School of Information and Communications Engineering, Xi'an Jiaotong University, Xi'an, 710049, Shaanxi, People's Republic of China.
Department of Radiology, Nanfang Hospital, Southern Medical University, Guangzhou, 510515, Guangdong, People's Republic of China.
Phys Med Biol. 2023 Sep 1;68(17). doi: 10.1088/1361-6560/acf092.

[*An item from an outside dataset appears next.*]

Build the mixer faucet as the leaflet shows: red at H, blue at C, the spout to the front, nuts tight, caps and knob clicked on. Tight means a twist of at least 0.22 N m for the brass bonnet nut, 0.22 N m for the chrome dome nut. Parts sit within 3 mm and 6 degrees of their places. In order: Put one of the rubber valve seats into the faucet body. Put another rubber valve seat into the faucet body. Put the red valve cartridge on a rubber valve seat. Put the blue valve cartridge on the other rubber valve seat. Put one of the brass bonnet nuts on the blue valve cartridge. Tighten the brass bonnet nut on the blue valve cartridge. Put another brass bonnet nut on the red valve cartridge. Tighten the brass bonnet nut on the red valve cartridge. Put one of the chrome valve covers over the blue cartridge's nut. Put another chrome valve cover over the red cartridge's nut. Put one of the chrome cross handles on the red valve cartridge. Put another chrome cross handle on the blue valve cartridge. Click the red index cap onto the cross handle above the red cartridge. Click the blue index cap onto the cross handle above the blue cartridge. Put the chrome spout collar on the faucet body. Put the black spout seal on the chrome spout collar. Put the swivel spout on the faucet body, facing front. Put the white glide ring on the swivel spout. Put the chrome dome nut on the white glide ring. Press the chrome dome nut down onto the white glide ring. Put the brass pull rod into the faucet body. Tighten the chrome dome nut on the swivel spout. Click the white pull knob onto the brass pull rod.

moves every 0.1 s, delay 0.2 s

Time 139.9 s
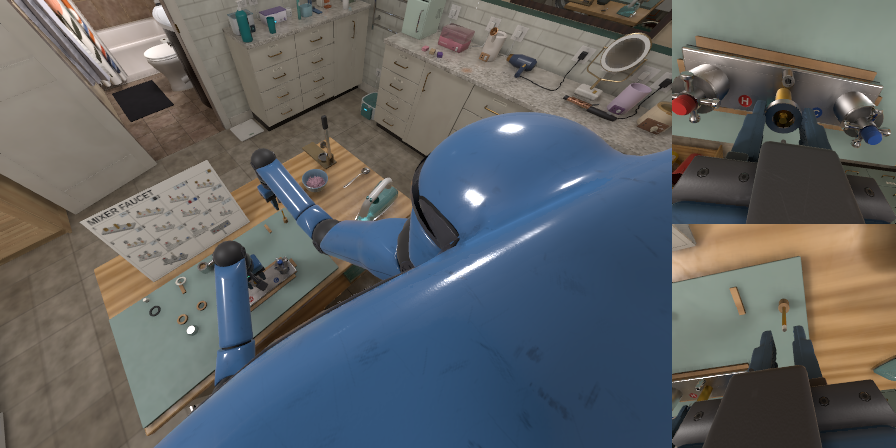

Classification of benign and malignant tumors is important for the early diagnosis of breast cancer. Over the last decade, digital breast tomosynthesis (DBT) has gradually become an effective imaging modality for breast cancer diagnosis due to its ability to generate three-dimensional (3D) visualizations. However, computer-aided diagnosis (CAD) systems based on 3D images require high computational costs and time. Furthermore, there is considerable redundant information in 3D images. Most CAD systems are designed based on 2D images, which may lose the spatial depth information of tumors. In this study, we propose a 2D/3D integrated network for the diagnosis of benign and malignant breast tumors.We introduce a correlation strategy to describe feature correlations between slices in 3D volumes, corresponding to the tissue relationship and spatial depth features of tumors. The correlation strategy can be used to extract spatial features with little computational cost. In the prediction stage, 3D spatial correlation features and 2D features are both used for classification.Experimental results demonstrate that our proposed framework achieves higher accuracy and reliability than pure 2D or 3D models. Our framework has a high area under the curve of 0.88 and accuracy of 0.82. The parameter size of the feature extractor in our framework is only 35% of that of the 3D models. In reliability evaluations, our proposed model is more reliable than pure 2D or 3D models because of its effective and nonredundant features.This study successfully combines 3D spatial correlation features and 2D features for the diagnosis of benign and malignant breast tumors in DBT. In addition to high accuracy and low computational cost, our model is more reliable and can output uncertainty value. From this point of view, the proposed method has the potential to be applied in clinic.
良性和恶性肿瘤的分类对于乳腺癌的早期诊断非常重要。在过去的十年中,数字乳腺断层合成术(DBT)由于能够生成三维(3D)可视化图像,已逐渐成为一种有效的乳腺癌诊断成像方式。然而,基于 3D 图像的计算机辅助诊断(CAD)系统需要较高的计算成本和时间。此外,3D 图像中存在大量冗余信息。大多数 CAD 系统是基于 2D 图像设计的,这可能会丢失肿瘤的空间深度信息。在本研究中,我们提出了一种用于诊断良性和恶性乳腺肿瘤的 2D/3D 集成网络。我们引入了一种相关策略来描述 3D 体积中切片之间的特征相关性,这对应于肿瘤的组织关系和空间深度特征。该相关策略可以用于以较低的计算成本提取空间特征。在预测阶段,同时使用 3D 空间相关特征和 2D 特征进行分类。实验结果表明,与纯 2D 或 3D 模型相比,我们提出的框架具有更高的准确性和可靠性。我们的框架的曲线下面积为 0.88,准确率为 0.82。我们的框架中的特征提取器的参数大小仅为 3D 模型的 35%。在可靠性评估中,由于其有效且非冗余的特征,我们提出的模型比纯 2D 或 3D 模型更可靠。本研究成功地将 3D 空间相关特征和 2D 特征结合起来,用于 DBT 中良性和恶性乳腺肿瘤的诊断。除了具有较高的准确性和较低的计算成本外,我们的模型更可靠,并且可以输出不确定性值。从这一点来看,所提出的方法具有在临床上应用的潜力。